Nancy Pelosi’s recent visit to Taiwan (2 August 2022) has also given EU member states pause for thought. Ukraine was meant to be a US-directed war against Russia that would be over in a matter of weeks and be of net benefit to the European Union. This, however, has not happened. Instead, European governments have become more unstable and, militarily, they have shot themselves in the foot. Now, rather than concentrating on the big plan of defeating Russia, it is beginning to look as though the US has a bigger plan — and one that does not benefit Europe. All the Biden administration has achieved, as far as Europe can see, is a closer military relationship between Russia, the PR China, and India. Potentially, in any deterioration of this situation, it would be the streets of Berlin and not Mykolaiv that would be the frontline of the US’ war with Russia (not to mention the radioactive cloud blowing west from the exploded Zaporizhia nuclear power plant).

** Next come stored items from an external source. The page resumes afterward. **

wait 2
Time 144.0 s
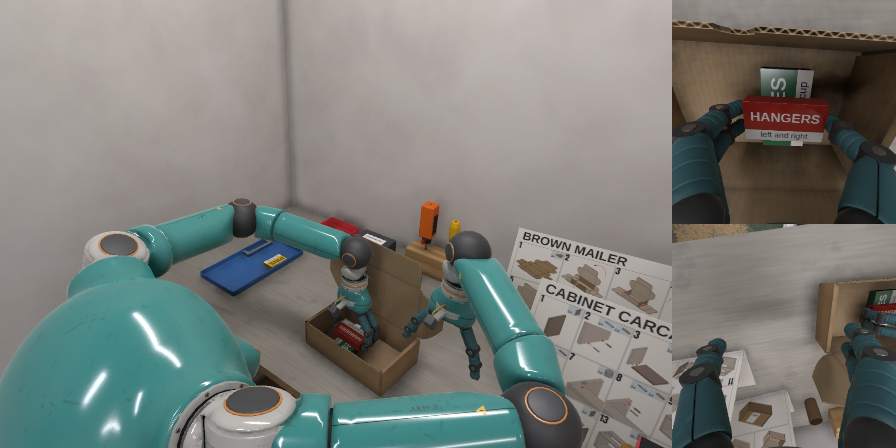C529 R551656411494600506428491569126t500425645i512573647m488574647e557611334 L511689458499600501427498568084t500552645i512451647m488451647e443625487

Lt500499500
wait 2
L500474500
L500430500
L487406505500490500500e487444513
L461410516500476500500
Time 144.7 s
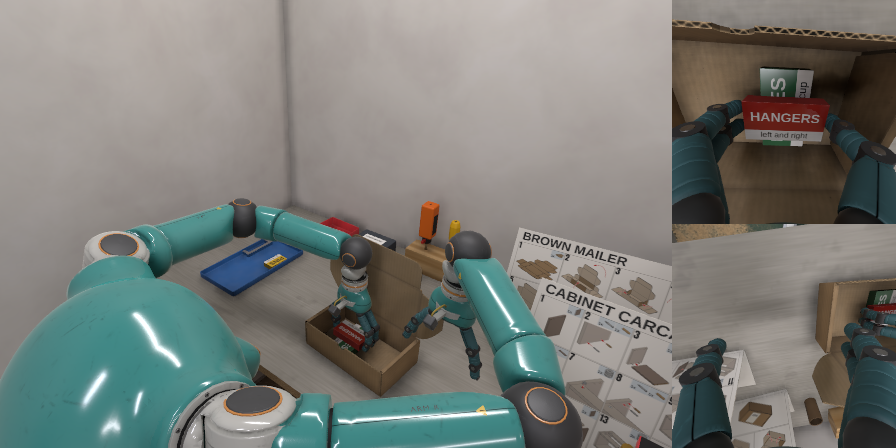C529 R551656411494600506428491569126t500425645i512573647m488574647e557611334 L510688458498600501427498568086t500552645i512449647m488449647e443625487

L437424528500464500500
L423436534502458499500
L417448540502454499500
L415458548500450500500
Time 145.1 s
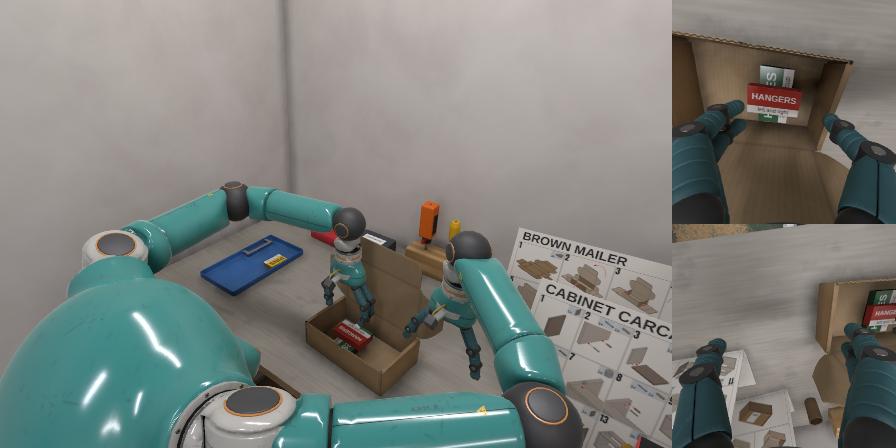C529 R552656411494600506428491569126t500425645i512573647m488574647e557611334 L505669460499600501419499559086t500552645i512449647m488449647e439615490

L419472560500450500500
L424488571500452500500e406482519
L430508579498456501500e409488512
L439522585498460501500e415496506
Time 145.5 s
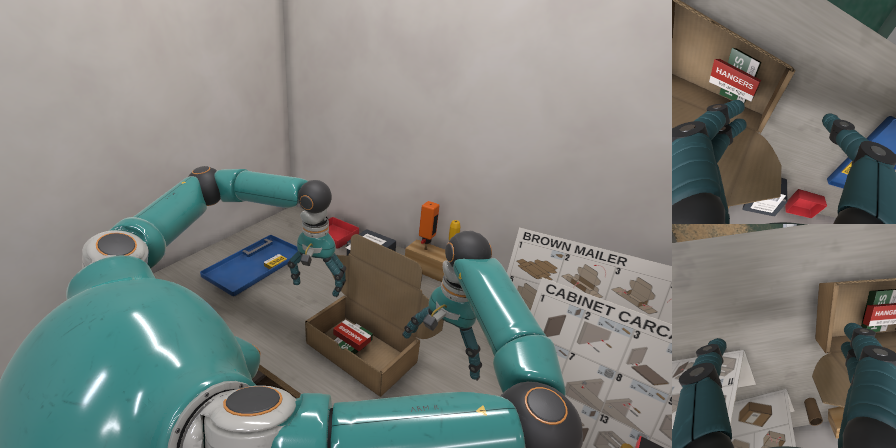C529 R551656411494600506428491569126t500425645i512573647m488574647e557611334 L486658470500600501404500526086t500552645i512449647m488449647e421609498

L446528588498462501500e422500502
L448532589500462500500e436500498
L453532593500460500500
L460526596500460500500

And all of this to save Volodymyr Zelenskyy with his pre-prepared lines like needing ammo and not a ride. The Churchillian Zelenskyy myth was always going to wear thin. The lies and obvious propaganda were always going to catch up on him. What might have done for a short war, certainly does not do for a long war. Every conceivable effort went into convincing us the Nazis were not in control — he’s Jewish after all — but all we have seen are swastika tattoos and SS insignia (even in a NATO tweet). It took him a while, but he eventually switched up his wardrobe — maybe it was the Vogue photoshoot, and now he’s sporting a traditional Ukrainian embroidered Vyshyvanka; yet another clear nod to the Nazi ideology of the rustic Banderites of the 1930s and 40s. All the Nazi stuff makes Europe uncomfortable at a pretty deep level, but it is all Zelenskyy has left — and it will be the only thing of value to him when Europe makes its excuses and leaves him and Ukraine to their fate.
Jason Michael McCann, M.Phil. (TCD) Conflict Studies The author holds a postgraduate degree in Race, Ethnicity and Conflict from the University of Dublin, Trinity College, and an academic fellowship in the study of conflict from the University of West Flanders. He has published on the history of the Auschwitz-Birkenau extermination camp and the murder of the Hungarian Jews in 1944.